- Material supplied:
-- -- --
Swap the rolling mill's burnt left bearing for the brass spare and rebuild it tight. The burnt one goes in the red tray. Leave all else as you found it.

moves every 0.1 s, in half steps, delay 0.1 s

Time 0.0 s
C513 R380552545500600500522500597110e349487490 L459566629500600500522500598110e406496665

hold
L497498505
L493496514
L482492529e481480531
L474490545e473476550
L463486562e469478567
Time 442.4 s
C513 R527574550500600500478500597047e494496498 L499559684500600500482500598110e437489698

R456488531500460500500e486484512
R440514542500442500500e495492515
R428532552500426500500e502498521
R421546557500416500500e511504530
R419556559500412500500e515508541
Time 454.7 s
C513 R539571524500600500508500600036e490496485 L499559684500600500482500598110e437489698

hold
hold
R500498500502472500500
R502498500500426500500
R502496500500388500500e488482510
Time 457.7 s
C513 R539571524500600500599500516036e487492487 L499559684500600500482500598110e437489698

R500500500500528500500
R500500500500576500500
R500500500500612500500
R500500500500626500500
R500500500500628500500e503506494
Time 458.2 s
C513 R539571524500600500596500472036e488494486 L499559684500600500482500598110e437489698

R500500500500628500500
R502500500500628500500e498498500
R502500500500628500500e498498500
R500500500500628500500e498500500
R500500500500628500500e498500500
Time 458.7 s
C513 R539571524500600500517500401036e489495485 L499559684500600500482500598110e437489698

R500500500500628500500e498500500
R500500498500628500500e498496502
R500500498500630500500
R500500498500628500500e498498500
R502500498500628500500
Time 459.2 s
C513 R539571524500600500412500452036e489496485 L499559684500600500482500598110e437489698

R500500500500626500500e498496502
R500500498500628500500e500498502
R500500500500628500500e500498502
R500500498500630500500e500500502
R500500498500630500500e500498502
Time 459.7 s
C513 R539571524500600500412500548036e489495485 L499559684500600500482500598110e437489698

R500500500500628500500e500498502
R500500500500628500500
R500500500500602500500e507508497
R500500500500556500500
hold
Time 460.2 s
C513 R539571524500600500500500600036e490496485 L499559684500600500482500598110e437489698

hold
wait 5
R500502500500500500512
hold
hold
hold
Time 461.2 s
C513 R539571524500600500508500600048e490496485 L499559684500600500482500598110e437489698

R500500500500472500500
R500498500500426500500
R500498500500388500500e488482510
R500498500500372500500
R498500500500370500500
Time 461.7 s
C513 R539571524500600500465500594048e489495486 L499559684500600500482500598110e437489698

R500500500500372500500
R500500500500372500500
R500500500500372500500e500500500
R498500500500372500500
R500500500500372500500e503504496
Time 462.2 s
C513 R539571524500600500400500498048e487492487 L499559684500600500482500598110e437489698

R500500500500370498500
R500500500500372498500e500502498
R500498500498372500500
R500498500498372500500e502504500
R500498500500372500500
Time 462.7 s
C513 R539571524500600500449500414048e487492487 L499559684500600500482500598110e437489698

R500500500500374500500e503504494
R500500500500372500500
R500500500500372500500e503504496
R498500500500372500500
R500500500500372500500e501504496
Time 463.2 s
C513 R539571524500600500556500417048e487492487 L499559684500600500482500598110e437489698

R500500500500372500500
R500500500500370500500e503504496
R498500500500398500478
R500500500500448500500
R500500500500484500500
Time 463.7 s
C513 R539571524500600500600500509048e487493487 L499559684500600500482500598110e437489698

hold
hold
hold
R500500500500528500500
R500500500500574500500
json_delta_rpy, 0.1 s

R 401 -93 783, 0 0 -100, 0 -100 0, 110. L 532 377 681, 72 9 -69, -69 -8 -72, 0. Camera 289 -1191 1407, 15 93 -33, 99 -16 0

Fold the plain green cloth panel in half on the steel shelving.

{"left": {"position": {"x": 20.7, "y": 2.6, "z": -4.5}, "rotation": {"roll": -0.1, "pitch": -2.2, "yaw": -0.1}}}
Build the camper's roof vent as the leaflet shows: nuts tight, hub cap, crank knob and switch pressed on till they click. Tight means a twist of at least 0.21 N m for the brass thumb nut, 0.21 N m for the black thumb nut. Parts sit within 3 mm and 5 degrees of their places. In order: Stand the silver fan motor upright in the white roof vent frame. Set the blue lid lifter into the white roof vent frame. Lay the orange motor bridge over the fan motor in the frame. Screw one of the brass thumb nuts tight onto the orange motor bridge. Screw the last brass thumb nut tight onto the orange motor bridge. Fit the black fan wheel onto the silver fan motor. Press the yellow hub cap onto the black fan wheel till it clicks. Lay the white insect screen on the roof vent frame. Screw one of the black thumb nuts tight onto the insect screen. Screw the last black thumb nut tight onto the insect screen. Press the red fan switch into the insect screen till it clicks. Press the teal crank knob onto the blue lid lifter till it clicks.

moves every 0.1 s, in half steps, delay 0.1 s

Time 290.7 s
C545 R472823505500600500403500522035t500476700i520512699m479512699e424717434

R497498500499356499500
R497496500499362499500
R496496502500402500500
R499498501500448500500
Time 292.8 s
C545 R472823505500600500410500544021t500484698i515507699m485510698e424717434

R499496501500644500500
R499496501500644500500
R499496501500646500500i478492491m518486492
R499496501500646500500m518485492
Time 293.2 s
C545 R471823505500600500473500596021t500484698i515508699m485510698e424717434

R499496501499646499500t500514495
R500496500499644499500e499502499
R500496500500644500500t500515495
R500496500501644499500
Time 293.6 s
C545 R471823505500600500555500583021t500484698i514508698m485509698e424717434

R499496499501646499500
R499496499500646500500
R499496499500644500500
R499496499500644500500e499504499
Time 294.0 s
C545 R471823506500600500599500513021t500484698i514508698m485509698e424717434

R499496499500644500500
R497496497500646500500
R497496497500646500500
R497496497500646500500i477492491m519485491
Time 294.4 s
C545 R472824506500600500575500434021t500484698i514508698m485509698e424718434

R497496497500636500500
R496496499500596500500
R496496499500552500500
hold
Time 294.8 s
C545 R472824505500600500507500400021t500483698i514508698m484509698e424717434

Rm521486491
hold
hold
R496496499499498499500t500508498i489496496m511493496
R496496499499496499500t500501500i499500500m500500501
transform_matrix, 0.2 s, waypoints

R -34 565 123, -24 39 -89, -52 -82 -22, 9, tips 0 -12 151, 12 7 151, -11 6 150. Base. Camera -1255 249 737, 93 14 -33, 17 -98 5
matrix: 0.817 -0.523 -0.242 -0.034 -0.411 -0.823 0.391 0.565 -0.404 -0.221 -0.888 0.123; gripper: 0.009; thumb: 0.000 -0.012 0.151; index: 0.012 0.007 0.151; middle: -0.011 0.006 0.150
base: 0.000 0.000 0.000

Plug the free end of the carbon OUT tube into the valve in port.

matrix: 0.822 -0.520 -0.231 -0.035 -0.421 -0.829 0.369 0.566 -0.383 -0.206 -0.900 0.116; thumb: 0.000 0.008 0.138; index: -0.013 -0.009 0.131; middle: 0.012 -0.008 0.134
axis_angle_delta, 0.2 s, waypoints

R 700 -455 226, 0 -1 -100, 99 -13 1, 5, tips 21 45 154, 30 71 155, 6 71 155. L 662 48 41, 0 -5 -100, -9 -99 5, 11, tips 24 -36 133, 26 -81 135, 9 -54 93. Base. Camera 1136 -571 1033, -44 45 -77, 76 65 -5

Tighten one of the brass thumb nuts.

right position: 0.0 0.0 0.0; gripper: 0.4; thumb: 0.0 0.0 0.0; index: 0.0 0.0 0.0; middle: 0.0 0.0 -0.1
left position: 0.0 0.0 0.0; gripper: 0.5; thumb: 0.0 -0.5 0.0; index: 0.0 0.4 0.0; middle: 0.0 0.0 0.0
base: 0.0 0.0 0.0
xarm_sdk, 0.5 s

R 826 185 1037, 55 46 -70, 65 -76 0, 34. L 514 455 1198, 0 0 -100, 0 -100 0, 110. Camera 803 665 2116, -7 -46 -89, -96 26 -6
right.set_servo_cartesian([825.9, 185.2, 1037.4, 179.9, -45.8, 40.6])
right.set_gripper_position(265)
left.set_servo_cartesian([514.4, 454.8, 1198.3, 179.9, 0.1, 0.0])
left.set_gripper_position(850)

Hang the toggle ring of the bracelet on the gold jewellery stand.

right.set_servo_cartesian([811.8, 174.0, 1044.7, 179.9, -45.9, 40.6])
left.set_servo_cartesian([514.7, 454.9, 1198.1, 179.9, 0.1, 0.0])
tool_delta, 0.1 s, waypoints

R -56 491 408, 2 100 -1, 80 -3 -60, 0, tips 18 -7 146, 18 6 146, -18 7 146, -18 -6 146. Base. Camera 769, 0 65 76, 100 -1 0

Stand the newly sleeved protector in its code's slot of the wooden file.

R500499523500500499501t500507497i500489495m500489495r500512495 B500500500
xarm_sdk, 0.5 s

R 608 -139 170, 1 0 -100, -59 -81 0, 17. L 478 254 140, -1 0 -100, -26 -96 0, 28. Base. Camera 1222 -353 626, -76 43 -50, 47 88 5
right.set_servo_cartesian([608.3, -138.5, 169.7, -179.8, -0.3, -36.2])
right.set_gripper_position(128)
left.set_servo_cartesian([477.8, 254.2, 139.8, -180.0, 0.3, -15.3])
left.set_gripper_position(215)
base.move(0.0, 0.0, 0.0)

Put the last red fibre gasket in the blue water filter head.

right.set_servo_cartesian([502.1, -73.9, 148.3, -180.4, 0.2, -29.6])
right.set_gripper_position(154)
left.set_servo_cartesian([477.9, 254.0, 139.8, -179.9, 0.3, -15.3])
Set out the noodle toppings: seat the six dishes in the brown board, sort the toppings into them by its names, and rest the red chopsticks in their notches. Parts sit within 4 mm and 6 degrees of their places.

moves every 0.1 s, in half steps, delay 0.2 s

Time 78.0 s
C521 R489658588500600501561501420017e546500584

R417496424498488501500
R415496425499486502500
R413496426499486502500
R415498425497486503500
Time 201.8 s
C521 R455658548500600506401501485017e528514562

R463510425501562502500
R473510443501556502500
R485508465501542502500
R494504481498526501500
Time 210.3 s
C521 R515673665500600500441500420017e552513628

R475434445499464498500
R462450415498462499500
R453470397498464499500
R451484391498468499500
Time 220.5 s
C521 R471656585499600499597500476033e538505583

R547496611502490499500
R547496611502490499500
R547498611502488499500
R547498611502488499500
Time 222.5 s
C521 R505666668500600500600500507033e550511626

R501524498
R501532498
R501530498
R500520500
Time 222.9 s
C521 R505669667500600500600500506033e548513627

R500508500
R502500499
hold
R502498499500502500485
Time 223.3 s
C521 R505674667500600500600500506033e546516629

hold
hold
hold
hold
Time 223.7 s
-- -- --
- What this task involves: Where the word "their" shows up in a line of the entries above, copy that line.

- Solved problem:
Build the camper's roof vent as the leaflet shows: nuts tight, hub cap, crank knob and switch pressed on till they click. Tight means a twist of at least 0.21 N m for the brass thumb nut, 0.21 N m for the black thumb nut. Parts sit within 3 mm and 5 degrees of their places. In order: Stand the silver fan motor upright in the white roof vent frame. Set the blue lid lifter into the white roof vent frame. Lay the orange motor bridge over the fan motor in the frame. Screw one of the brass thumb nuts tight onto the orange motor bridge. Screw the last brass thumb nut tight onto the orange motor bridge. Fit the black fan wheel onto the silver fan motor. Press the yellow hub cap onto the black fan wheel till it clicks. Lay the white insect screen on the roof vent frame. Screw one of the black thumb nuts tight onto the insect screen. Screw the last black thumb nut tight onto the insect screen. Press the red fan switch into the insect screen till it clicks. Press the teal crank knob onto the blue lid lifter till it clicks.
Set out the noodle toppings: seat the six dishes in the brown board, sort the toppings into them by its names, and rest the red chopsticks in their notches. Parts sit within 4 mm and 6 degrees of their places.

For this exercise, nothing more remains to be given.